Конфликт шутотрагедии представляет собой пародийное переосмысление конфликта трагедии Сумарокова «Хорев». В числе персонажей обеих произведений присутствуют сверженный монарх и его победитель (Завлох и Кий в «Хореве», царь Вакула и Трумф в «Подщипе»), но только Завлох всячески препятствует взаимной любви своей дочери Оснельды к Хореву, наследнику Кия, а царь Вакула изо всех сил пытается принудить свою дочь Подщипу к браку с Трумфом, чтобы спасти собственную жизнь и жизнь Слюняя. Если Оснельда готова расстаться со своей жизнью и любовью ради жизни и чести Хорева, то Подщипа готова пожертвовать жизнью Слюняя ради своей к нему любви.

Как справедливо заметили исследователи театра Крылова, «техника трагического и техника фарсового конфликта в основе своей схожи – обе состоят в максимальном обострении и реализации в действии внутренних драматических противоречий. Но трагический конфликт необходимо связан с победой духа над плотью, а фарсовый – с победой плоти над духом. В шутотрагедии оба плана совмещены: чем выше парит дух, тем комичнее предает его плоть» [170].

Бедствия, причиненные царству Вакулы нашествием Трумфа, наконец, и избавление царства Вакулы от нашествия Трумфа тоже носит нелепо-шутейный физиологический характер: цыганка подсыпала солдатам Трумфа «пурганцу во щи», войско занемогло животами и сложило оружие.

Этот пародийный фарсовый комизм столкновения высокой жизни духа идеологизированного трагедийного мирообраза с низменными плотскими мотивами обретает свой формально-содержательный аналог в бурлескном стиле шутотрагедии. В чеканную, каноническую форму афористического александрийского стиха Крылов заключает самые грубые просторечные выражения, чередуя их через стих, то есть рифмуя стих низкого стиля со стихом высокого, или даже разрывая один стих по цезуре на полустишия высокого и низкого слога.

Трудно сказать, была ли у Крылова изначальная установка на создание политической памфлетной сатиры, когда он приступал к работе над «Подщипой», хотя все исследователи, когда-либо обращавшиеся к шутотрагедии Крылова, говорят о том, что образ немчина Трумфа является политической карикатурой на Павла I, фанатически поклонявшегося прусским военным порядкам и императору Фридриху Вильгельму Прусскому.
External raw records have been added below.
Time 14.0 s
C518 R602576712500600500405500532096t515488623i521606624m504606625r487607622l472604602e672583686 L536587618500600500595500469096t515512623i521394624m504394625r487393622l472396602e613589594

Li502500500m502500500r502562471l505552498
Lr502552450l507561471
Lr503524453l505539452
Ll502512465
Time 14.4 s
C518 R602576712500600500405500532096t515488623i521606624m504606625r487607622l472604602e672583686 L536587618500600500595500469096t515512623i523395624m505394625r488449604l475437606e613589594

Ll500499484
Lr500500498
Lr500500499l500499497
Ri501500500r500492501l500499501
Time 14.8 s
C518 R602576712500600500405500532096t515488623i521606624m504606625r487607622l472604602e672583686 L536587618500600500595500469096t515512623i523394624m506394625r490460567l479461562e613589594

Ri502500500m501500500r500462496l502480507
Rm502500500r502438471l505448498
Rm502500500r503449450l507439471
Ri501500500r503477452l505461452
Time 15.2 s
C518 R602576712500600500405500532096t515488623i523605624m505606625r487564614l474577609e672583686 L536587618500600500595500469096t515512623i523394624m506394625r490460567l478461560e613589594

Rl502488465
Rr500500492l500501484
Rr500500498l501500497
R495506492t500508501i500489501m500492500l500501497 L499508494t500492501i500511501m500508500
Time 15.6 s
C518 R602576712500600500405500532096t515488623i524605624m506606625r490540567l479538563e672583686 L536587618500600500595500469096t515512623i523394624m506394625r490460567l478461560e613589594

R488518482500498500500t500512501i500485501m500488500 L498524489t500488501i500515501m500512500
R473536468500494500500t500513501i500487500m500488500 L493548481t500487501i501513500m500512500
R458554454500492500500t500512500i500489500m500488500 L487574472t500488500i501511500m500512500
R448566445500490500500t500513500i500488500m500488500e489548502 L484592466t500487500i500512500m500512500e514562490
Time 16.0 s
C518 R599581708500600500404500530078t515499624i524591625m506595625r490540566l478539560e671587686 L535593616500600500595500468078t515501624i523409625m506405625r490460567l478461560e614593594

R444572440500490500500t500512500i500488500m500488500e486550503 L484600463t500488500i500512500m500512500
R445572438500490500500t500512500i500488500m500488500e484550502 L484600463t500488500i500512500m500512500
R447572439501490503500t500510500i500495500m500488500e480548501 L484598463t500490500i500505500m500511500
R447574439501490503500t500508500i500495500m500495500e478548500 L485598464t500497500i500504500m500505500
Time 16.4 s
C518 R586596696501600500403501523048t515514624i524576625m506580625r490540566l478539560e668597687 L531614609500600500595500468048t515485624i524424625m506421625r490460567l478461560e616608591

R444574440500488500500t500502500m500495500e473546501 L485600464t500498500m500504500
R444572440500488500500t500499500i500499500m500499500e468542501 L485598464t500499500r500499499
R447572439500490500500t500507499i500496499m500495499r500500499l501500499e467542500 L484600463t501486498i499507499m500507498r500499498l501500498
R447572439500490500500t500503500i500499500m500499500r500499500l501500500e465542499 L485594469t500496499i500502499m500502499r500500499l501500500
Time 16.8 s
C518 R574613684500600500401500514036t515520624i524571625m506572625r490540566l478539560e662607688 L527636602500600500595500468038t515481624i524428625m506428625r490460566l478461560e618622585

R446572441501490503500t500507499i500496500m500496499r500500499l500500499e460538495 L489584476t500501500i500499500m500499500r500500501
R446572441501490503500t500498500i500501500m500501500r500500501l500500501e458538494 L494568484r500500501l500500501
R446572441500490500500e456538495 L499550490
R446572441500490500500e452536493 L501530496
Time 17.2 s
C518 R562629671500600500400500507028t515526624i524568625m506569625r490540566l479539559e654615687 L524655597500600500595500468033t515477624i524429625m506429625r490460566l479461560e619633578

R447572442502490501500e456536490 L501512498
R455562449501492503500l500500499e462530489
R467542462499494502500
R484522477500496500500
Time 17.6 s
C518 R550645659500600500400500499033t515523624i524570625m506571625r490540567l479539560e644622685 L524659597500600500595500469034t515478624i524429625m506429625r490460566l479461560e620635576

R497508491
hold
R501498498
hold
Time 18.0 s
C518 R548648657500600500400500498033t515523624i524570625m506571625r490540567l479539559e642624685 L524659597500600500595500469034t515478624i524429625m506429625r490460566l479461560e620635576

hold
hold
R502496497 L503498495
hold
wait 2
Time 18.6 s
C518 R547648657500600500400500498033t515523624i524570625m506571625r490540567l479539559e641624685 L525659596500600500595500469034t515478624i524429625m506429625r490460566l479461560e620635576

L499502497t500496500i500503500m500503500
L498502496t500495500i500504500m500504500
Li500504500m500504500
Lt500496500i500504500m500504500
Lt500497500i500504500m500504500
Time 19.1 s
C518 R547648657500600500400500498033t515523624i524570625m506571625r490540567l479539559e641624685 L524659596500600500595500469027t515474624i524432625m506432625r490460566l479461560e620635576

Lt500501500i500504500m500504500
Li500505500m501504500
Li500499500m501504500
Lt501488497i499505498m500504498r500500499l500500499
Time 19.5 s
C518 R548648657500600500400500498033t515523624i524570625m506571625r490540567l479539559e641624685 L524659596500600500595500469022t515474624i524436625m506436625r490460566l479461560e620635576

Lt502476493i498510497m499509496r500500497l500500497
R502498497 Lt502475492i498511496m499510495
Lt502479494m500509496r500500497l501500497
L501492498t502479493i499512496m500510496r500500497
В любом случае, даже если у Крылова не было намерения написать политический памфлет, шутотрагедия «Подщипа» стала им хотя бы по той причине, что Крылов пародически воспользовался устойчивыми признаками жанра трагедии, политического в самой своей основе И высший уровень пародии – смысловой – наносит литературной условности традиционной трагедии окончательный сатирический удар.